林母领着小林夏来到新邻居的门口,门没有关,里面很乱,数目不多的行李都被搁置在地上。一个个子高挑,身材苗条的女人正蹲在电视机旁边的柜子前整理东西。林母轻轻敲了一下门,那女人扭过头看着那对站在自家门前的母女。
“你是?”女人放下手里的活,用很不友好的眼神看着林母。她发现了正在往自己家里东张西望的小林夏,她看起来和自己女儿差不多一般大,留着短短的头发,一双漆黑清澈的眼睛饱含对这个家的好奇。
“你好,我是对面的邻居,过来看看你有没有什么需要帮忙的。”林母热情的说道。
“谢谢你的好意,我们不需要任何帮助。”傲慢的女人站起身走到窗户旁,打开那扇上了年纪的铝合金窗。
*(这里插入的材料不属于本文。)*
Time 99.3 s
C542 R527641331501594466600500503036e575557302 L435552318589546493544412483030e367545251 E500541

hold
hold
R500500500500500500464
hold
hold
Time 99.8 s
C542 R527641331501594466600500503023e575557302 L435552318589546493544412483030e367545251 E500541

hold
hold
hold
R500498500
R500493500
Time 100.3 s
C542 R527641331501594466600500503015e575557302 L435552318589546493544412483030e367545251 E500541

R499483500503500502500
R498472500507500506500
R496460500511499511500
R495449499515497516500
和风立即朝屋子里灌进来,吹散了那女人的头发。
“哦,这样啊,不好意思打扰了。”林母有些窘迫,紧握着小林夏的手,“夏儿我们走吧。”
“这么快”没等林夏把话说完,林母已经把她拖进家门,重重的把门关上。小林夏一脸不满的看着妈妈,她还没有见到她的伙伴呢。
“真是不可一世的女人,活该守寡!”女人总是易怒,尤其是在自己的好意被无理由拒绝时。林母气呼呼的坐到沙发上,大口喘气。“气死我了。”
见到蓝天是在那天之后的一个艳阳天。
艳阳高照,整个城市都是一片葱绿。知了在树上大声叫嚷着。“哇,好热啊!”小林夏手里拿着刚买的冰棍,坐在紫藤花爬满
的凉亭下。
“听说那孩子的妈是个□。”一个满脸横肉的女人指着正在早从里玩耍的蓝天。
“可不是吗,看她穿得妖里妖气的,可别坏了咱胡同的好运哩。”另一个肥女人附和道。“还带了个没爹的小妖精。”她继续动了动她那涂满劣质口红的肥厚嘴唇。
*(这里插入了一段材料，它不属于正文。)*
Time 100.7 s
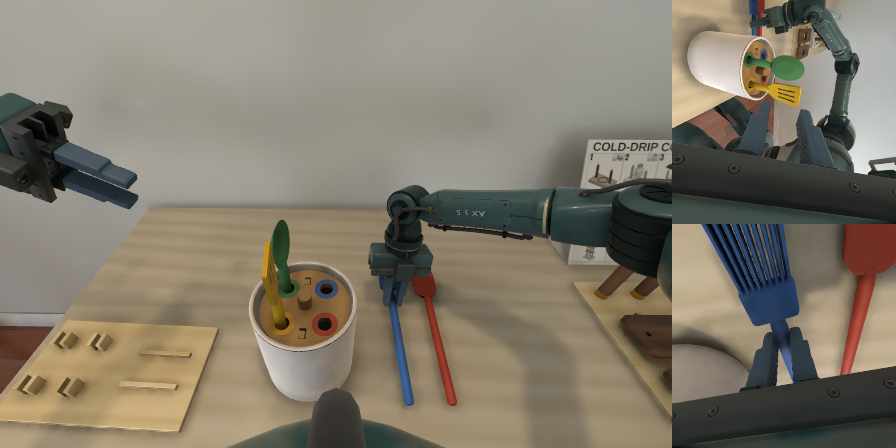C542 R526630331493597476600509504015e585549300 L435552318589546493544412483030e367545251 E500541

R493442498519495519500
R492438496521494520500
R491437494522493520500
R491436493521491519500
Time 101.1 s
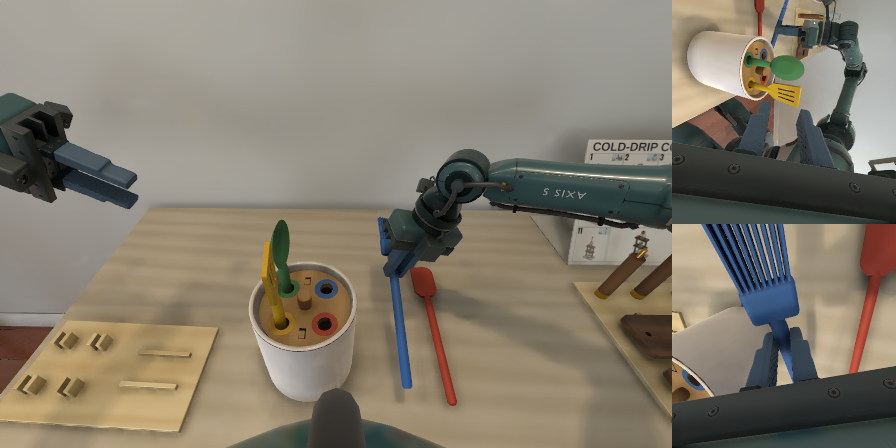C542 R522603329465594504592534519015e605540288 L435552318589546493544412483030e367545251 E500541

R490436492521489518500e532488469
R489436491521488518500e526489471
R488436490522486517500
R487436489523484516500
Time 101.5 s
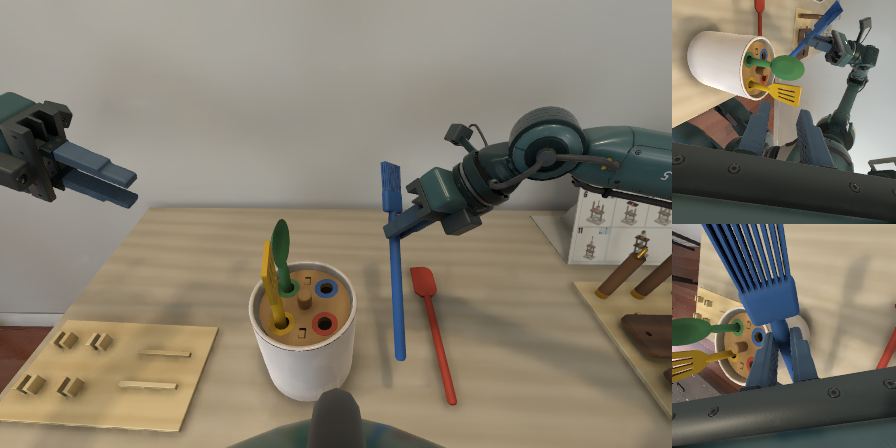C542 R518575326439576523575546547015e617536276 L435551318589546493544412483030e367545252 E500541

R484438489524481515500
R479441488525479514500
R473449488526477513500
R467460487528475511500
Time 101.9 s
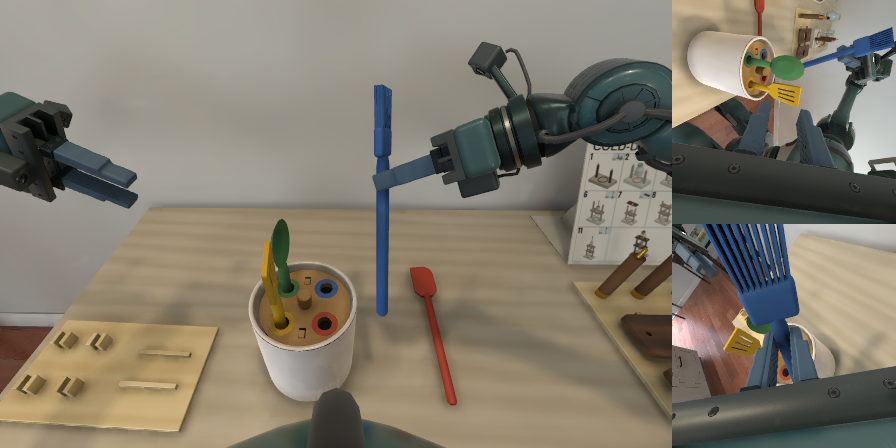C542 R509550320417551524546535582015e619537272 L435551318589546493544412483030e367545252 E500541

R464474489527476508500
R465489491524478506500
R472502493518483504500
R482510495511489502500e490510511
“林家这次可倒霉了,有那么一户人家住在对面,够他们受的。”另一个女人插嘴道。
“你家才倒霉呢,老巫婆。”林夏实在听不下去,走到那群女人跟前呵斥道。
“哟哟哟,瞧瞧这是哪家孩子?有这么跟大人说话的么?”
满脸横肉的女人一边咂舌一边瞅着旁边的几个女人,一脸的蔑视。
“这不是徐幼枝家的丫头吗?呀,居然是这么个没有礼貌的黄毛丫头。”肥厚红嘴唇的女人故作惊讶,嚷嚷着。“大人说话一边凉快去,没教养的丫头。”
小林夏气得扭曲了脸,把手里吃剩一半的冰棍扔到红嘴唇女人的裙子上,那女人大叫一声,并开始大声咒骂着,只见她操起两只大手,准备站起身来抓住这个放肆的丫头。不料等她还未反应过来,林夏就被大步跑过来的蓝天拉着跑走了。
小林夏就那样被蓝天拉着,不知道跑了多远才没有听见那群女人恶毒的咒骂声。
两个孩子在死胡同的尽头停了下来,屈身躲在一块斜搭着的木板下面,里面爬满了多脚虫。
林夏扭头看着旁边正在大口喘气的蓝天,汗水打湿了她的鬓角,长长的睫毛在那双水灵灵的大眼睛上扑闪扑闪着,粉兜兜的小脸甚是惹人喜爱。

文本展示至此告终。